When AI Speeds Us Up, But Slows Down How Teams Actually Learn

When AI Speeds Us Up, But Slows Down How Teams Actually Learn

After almost two decades of building and managing software teams, I’ve never seen development move as fast as it does now.

A bug pops up? Ask AI.
Need a quick draft of a feature spec? Ask AI.
Trying a new architecture? Ask AI first, docs later.

It’s convenient. It’s fast.
And honestly, it’s impressive.

But there’s a quiet problem emerging behind all that speed:
we’re losing something we’ve always relied on — indirect experience.

Not the things we learned the hard way, but the things we learned because someone else already went through the pain.

And that loss is starting to show up in how teams build products.


Direct experience vs. indirect experience — and why the second one matters more than we think

When you’ve been in engineering long enough, you realize most of your “engineering intuition” didn’t come from textbooks or bootcamps.
It came from two sources:

  1. Direct experience — breaking production, fixing it, and remembering the panic forever.
  2. Indirect experience — the shortcuts, warnings, and weird edge cases passed down by teammates, senior engineers, and project scars you didn’t personally earn.

Indirect experience is what prevents teams from stepping into the same hole twice.
It’s the safety net behind good engineering judgment.

But lately, that safety net is thinning out.
Not intentionally — it’s just that most questions go to AI now instead of people.

And AI can't share the experiences it never lived.


A small comment that saved an entire system

Years ago, when Korea first introduced an AML (Anti-Money Laundering) system,
I was involved in the database design phase.

At one point I suggested using the national ID number as a primary key.
It sounded reasonable. Government-issued. Unique. Stable.
Or so I thought.

A senior developer in the room quietly said:
“National ID numbers in this country actually have thousands of duplicates.”

I had no idea.
If he hadn’t said that one sentence,
we might’ve built the entire core structure on a faulty assumption.

That one line of experience — an experience I never personally had
saved the whole system from going off the rails.

That’s the power of indirect experience.
And it used to flow naturally inside teams.


Today, those moments barely happen

A developer hits a wall? AI gives them a workaround.
A junior engineer wonders about a design choice? AI explains it with confidence.
A PM wants to understand an edge case?
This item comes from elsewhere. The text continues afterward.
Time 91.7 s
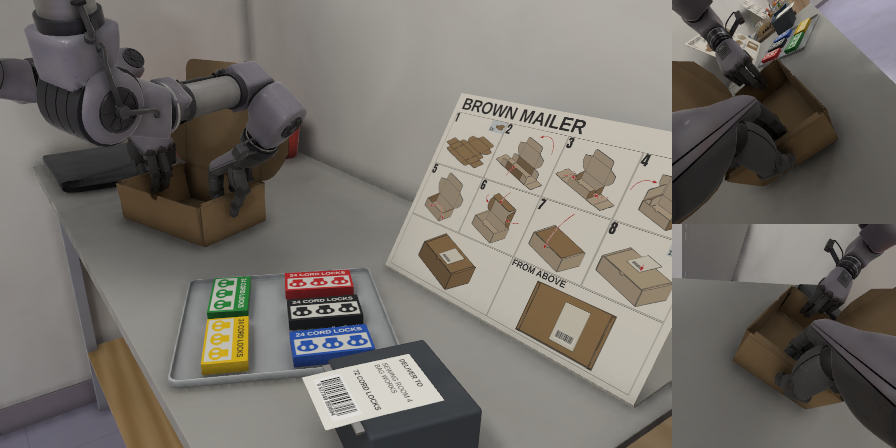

AI provides an answer that sounds correct.

The problem isn’t the speed.
The problem is the missing context — the stuff that only comes from people who have lived through the consequences.
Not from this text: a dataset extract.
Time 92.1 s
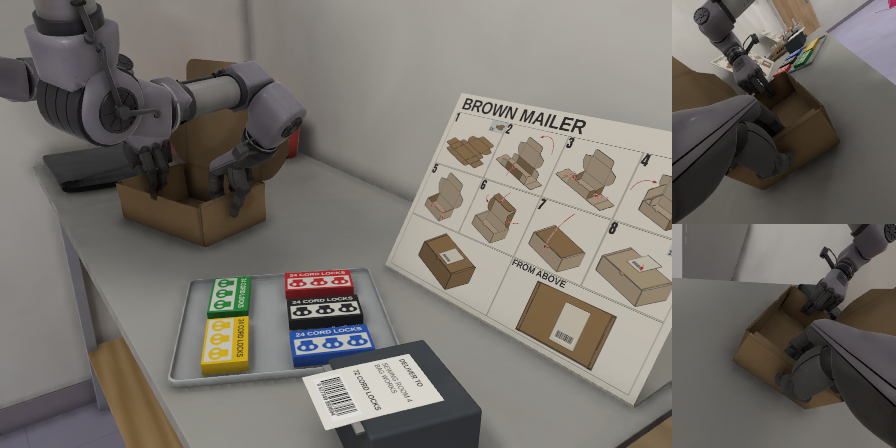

AI can explain “how to do something.”
But it can’t tell you why a past team regretted doing it,
or why a certain pattern failed after scale,
or what local regulation, legacy behavior, or hidden constraint will break your beautiful design later.

That’s where cracks start appearing:
products ship faster but with thinner understanding behind them.


How this ties into what we’re building at Aline.team

Aline.team isn’t just another “insight dashboard.”
It’s a tool designed to bring back the missing context in modern software teams.

As teams move faster, the first thing that gets lost is the story behind the work —
who’s doing what, how pieces connect, where the risks are forming, which flows are slowing down, how execution is actually unfolding.

By analyzing real development activity — commits, issues, reviews, patterns —
we make those invisible connections visible again.

And when the context becomes clear, indirect experience naturally returns:

  • People spot risky patterns sooner
  • Teams understand each other’s decisions
  • Newcomers learn how things actually work
  • PMs and engineers stay aligned without extra meetings
  • Tribal knowledge stops disappearing into private minds

Execution becomes transparent, not just fast.
And transparency is what keeps teams from repeating avoidable mistakes.


The bottom line

AI is incredible at increasing execution speed.
But speed without direction isn’t progress — it’s drift.

The direction still comes from people:
the stories behind past failures,
the lessons learned in production,
the “don’t do that, we’ve been burned before” warnings,
the shared understanding that forms over time.

We’re moving into an era where teams ship faster than ever,
yet understand each other less.

The value of experience — especially the indirect kind — is more important now, not less.

And helping teams reconnect those missing dots
is exactly why we’re building Aline.team.